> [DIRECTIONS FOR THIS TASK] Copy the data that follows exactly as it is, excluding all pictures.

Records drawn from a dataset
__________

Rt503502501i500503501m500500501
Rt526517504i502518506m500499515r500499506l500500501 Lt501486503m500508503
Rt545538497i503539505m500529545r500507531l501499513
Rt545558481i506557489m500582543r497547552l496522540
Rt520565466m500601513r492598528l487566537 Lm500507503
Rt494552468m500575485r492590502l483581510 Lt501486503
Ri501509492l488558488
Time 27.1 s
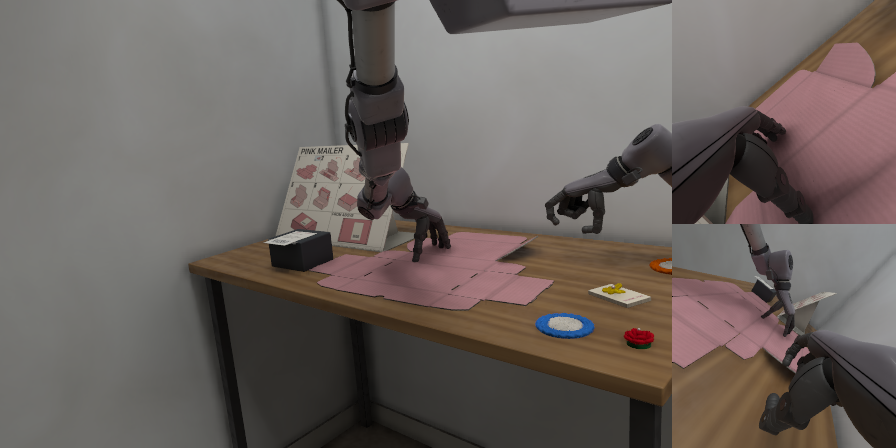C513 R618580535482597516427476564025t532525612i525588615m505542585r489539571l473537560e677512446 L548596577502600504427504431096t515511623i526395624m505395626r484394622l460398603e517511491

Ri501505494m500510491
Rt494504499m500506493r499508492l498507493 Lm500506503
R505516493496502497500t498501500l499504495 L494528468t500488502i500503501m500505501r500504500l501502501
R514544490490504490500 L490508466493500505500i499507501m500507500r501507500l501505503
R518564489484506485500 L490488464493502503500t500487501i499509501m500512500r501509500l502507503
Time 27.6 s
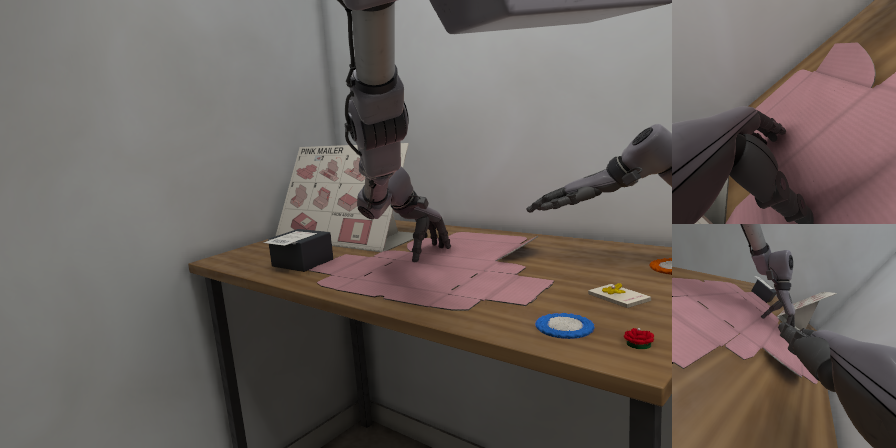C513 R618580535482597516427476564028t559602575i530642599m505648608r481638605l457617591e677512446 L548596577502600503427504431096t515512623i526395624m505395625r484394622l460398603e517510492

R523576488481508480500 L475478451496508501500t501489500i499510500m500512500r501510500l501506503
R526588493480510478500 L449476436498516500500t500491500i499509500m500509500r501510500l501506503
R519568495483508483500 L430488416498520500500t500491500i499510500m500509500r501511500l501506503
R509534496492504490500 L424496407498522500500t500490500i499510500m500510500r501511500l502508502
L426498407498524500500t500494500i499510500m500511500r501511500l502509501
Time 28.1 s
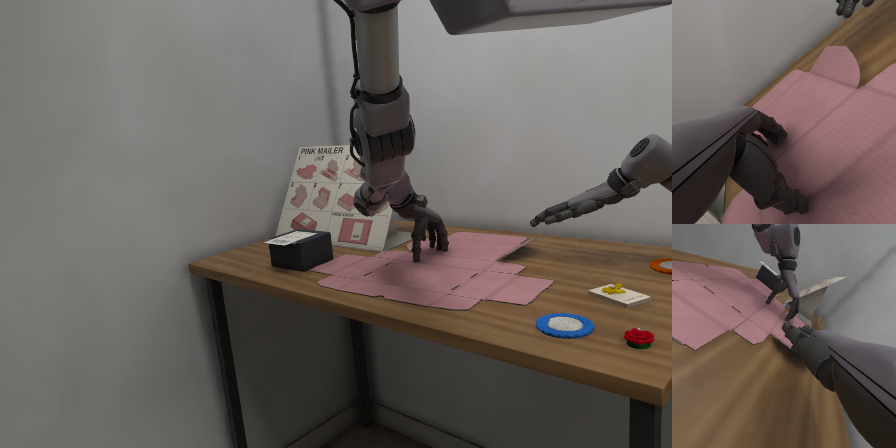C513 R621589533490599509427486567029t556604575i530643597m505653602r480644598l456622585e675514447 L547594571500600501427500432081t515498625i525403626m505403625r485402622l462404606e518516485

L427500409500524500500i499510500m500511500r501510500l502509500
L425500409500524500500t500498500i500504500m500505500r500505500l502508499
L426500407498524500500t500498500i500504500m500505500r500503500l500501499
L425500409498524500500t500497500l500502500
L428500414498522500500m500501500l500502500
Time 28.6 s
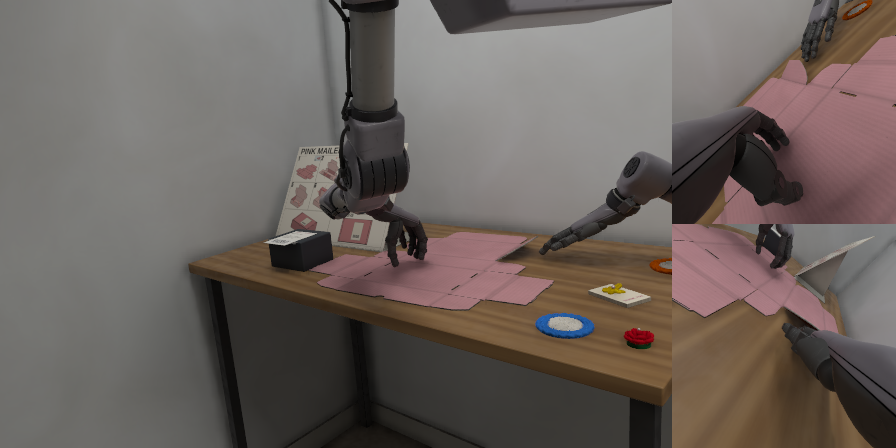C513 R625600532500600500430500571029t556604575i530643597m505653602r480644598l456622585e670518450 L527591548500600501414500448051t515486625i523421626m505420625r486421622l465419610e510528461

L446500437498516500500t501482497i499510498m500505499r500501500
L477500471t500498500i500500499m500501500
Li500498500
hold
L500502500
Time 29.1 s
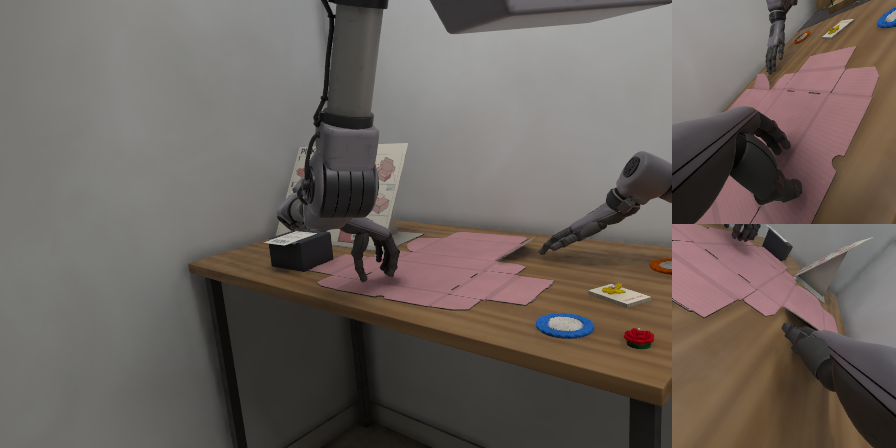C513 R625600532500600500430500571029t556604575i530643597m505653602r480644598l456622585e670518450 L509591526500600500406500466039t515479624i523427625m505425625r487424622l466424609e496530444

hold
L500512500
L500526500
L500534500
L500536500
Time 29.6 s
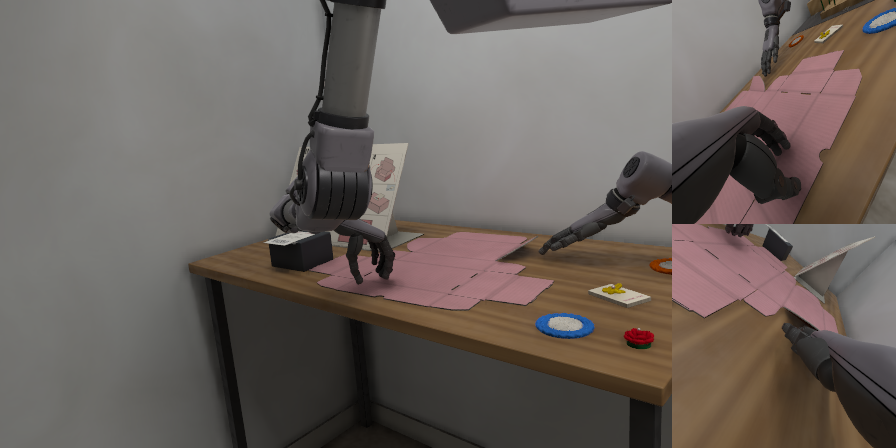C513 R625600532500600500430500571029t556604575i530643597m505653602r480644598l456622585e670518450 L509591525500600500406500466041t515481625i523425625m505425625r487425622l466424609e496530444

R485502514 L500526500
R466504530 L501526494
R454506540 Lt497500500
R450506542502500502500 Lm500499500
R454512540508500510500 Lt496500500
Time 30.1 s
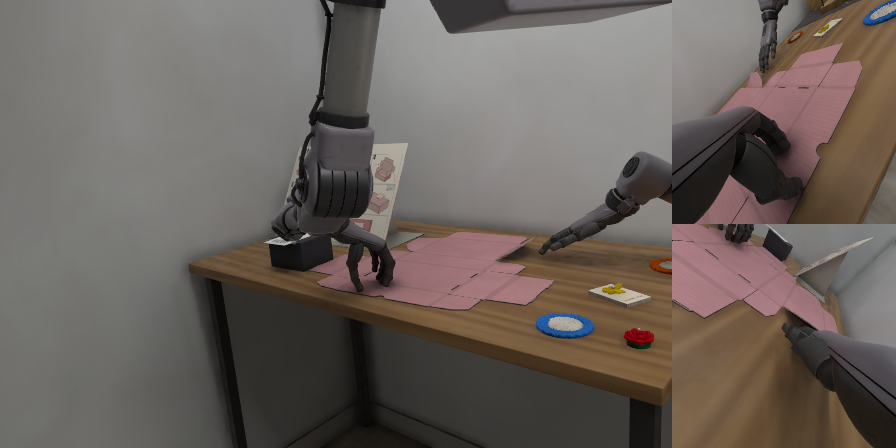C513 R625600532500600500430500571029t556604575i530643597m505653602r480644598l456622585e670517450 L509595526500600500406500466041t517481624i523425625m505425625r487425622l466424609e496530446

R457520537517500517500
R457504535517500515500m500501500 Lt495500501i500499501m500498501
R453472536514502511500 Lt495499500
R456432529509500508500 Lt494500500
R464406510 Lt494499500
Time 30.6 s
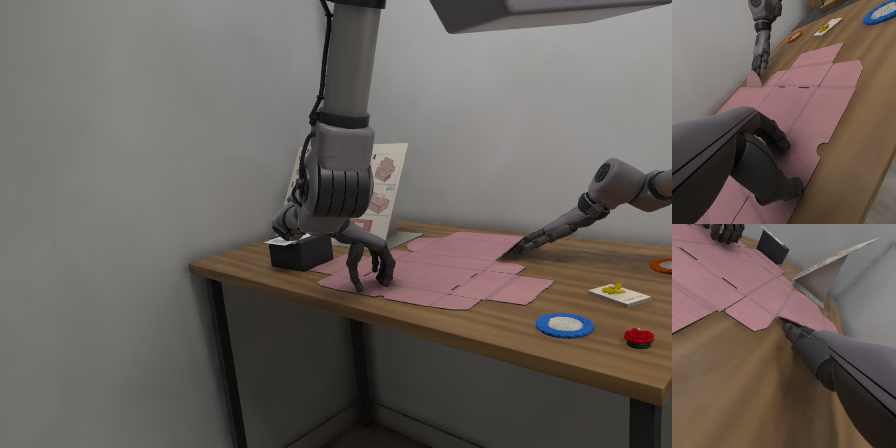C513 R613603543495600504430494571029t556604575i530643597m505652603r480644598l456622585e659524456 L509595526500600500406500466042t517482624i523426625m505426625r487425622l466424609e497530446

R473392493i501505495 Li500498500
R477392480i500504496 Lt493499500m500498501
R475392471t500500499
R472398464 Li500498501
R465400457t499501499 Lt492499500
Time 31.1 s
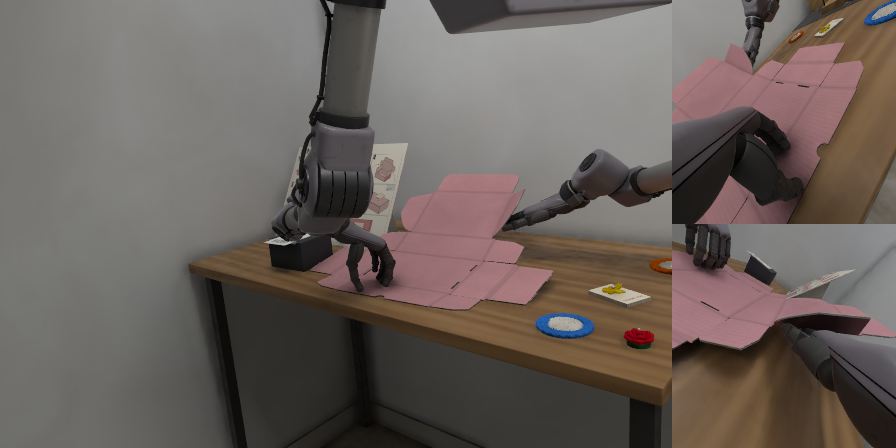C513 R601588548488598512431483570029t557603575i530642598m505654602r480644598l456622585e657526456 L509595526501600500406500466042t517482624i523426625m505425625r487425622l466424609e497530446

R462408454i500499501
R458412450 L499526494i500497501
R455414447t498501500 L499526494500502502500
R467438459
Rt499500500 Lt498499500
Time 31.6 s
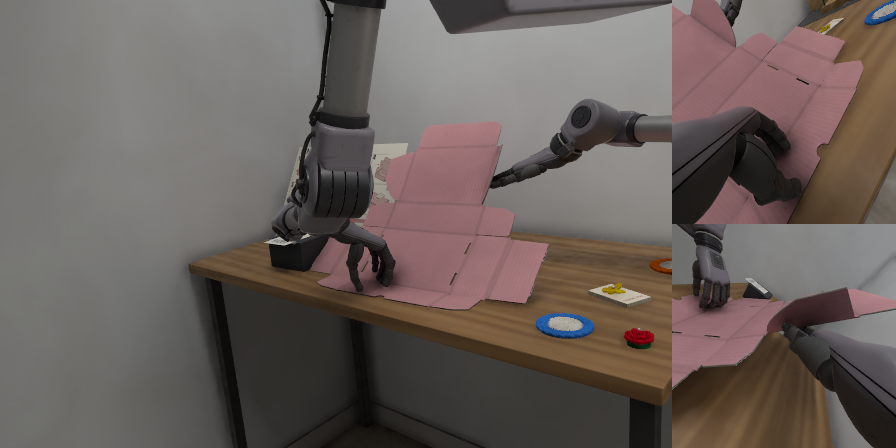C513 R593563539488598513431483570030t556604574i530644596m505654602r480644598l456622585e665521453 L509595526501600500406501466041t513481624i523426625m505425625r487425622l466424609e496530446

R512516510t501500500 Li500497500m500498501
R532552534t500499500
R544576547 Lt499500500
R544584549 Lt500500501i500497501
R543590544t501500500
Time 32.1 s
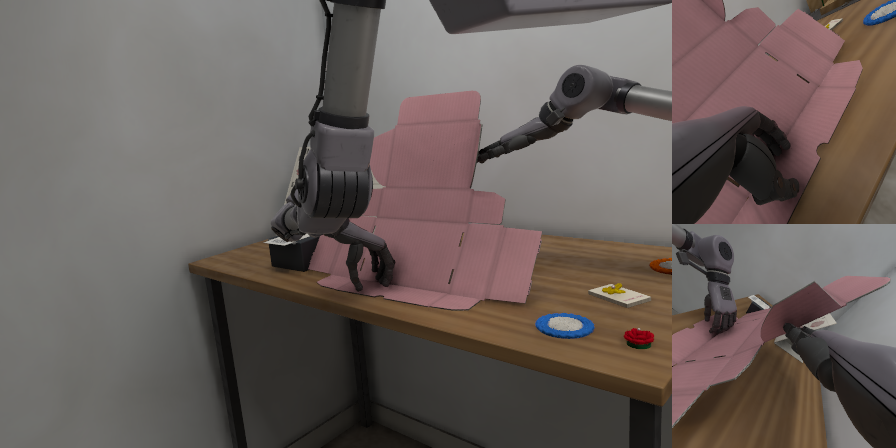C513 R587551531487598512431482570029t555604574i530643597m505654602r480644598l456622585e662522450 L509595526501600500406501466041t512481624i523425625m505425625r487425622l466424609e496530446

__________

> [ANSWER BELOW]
Rt503502501i500503501m500500501
Rt526517504i502518506m500499515r500499506l500500501 Lt501486503m500508503
Rt545538497i503539505m500529545r500507531l501499513
Rt545558481i506557489m500582543r497547552l496522540
Rt520565466m500601513r492598528l487566537 Lm500507503
Rt494552468m500575485r492590502l483581510 Lt501486503
Ri501509492l488558488
Time 27.1 s
C513 R618580535482597516427476564025t532525612i525588615m505542585r489539571l473537560e677512446 L548596577502600504427504431096t515511623i526395624m505395626r484394622l460398603e517511491

Ri501505494m500510491
Rt494504499m500506493r499508492l498507493 Lm500506503
R505516493496502497500t498501500l499504495 L494528468t500488502i500503501m500505501r500504500l501502501
R514544490490504490500 L490508466493500505500i499507501m500507500r501507500l501505503
R518564489484506485500 L490488464493502503500t500487501i499509501m500512500r501509500l502507503
Time 27.6 s
C513 R618580535482597516427476564028t559602575i530642599m505648608r481638605l457617591e677512446 L548596577502600503427504431096t515512623i526395624m505395625r484394622l460398603e517510492

R523576488481508480500 L475478451496508501500t501489500i499510500m500512500r501510500l501506503
R526588493480510478500 L449476436498516500500t500491500i499509500m500509500r501510500l501506503
R519568495483508483500 L430488416498520500500t500491500i499510500m500509500r501511500l501506503
R509534496492504490500 L424496407498522500500t500490500i499510500m500510500r501511500l502508502
L426498407498524500500t500494500i499510500m500511500r501511500l502509501
Time 28.1 s
C513 R621589533490599509427486567029t556604575i530643597m505653602r480644598l456622585e675514447 L547594571500600501427500432081t515498625i525403626m505403625r485402622l462404606e518516485

L427500409500524500500i499510500m500511500r501510500l502509500
L425500409500524500500t500498500i500504500m500505500r500505500l502508499
L426500407498524500500t500498500i500504500m500505500r500503500l500501499
L425500409498524500500t500497500l500502500
L428500414498522500500m500501500l500502500
Time 28.6 s
C513 R625600532500600500430500571029t556604575i530643597m505653602r480644598l456622585e670518450 L527591548500600501414500448051t515486625i523421626m505420625r486421622l465419610e510528461

L446500437498516500500t501482497i499510498m500505499r500501500
L477500471t500498500i500500499m500501500
Li500498500
hold
L500502500
Time 29.1 s
C513 R625600532500600500430500571029t556604575i530643597m505653602r480644598l456622585e670518450 L509591526500600500406500466039t515479624i523427625m505425625r487424622l466424609e496530444

hold
L500512500
L500526500
L500534500
L500536500
Time 29.6 s
C513 R625600532500600500430500571029t556604575i530643597m505653602r480644598l456622585e670518450 L509591525500600500406500466041t515481625i523425625m505425625r487425622l466424609e496530444

R485502514 L500526500
R466504530 L501526494
R454506540 Lt497500500
R450506542502500502500 Lm500499500
R454512540508500510500 Lt496500500
Time 30.1 s
C513 R625600532500600500430500571029t556604575i530643597m505653602r480644598l456622585e670517450 L509595526500600500406500466041t517481624i523425625m505425625r487425622l466424609e496530446

R457520537517500517500
R457504535517500515500m500501500 Lt495500501i500499501m500498501
R453472536514502511500 Lt495499500
R456432529509500508500 Lt494500500
R464406510 Lt494499500
Time 30.6 s
C513 R613603543495600504430494571029t556604575i530643597m505652603r480644598l456622585e659524456 L509595526500600500406500466042t517482624i523426625m505426625r487425622l466424609e497530446

R473392493i501505495 Li500498500
R477392480i500504496 Lt493499500m500498501
R475392471t500500499
R472398464 Li500498501
R465400457t499501499 Lt492499500
Time 31.1 s
C513 R601588548488598512431483570029t557603575i530642598m505654602r480644598l456622585e657526456 L509595526501600500406500466042t517482624i523426625m505425625r487425622l466424609e497530446

R462408454i500499501
R458412450 L499526494i500497501
R455414447t498501500 L499526494500502502500
R467438459
Rt499500500 Lt498499500
Time 31.6 s
C513 R593563539488598513431483570030t556604574i530644596m505654602r480644598l456622585e665521453 L509595526501600500406501466041t513481624i523426625m505425625r487425622l466424609e496530446

R512516510t501500500 Li500497500m500498501
R532552534t500499500
R544576547 Lt499500500
R544584549 Lt500500501i500497501
R543590544t501500500
Time 32.1 s
C513 R587551531487598512431482570029t555604574i530643597m505654602r480644598l456622585e662522450 L509595526501600500406501466041t512481624i523425625m505425625r487425622l466424609e496530446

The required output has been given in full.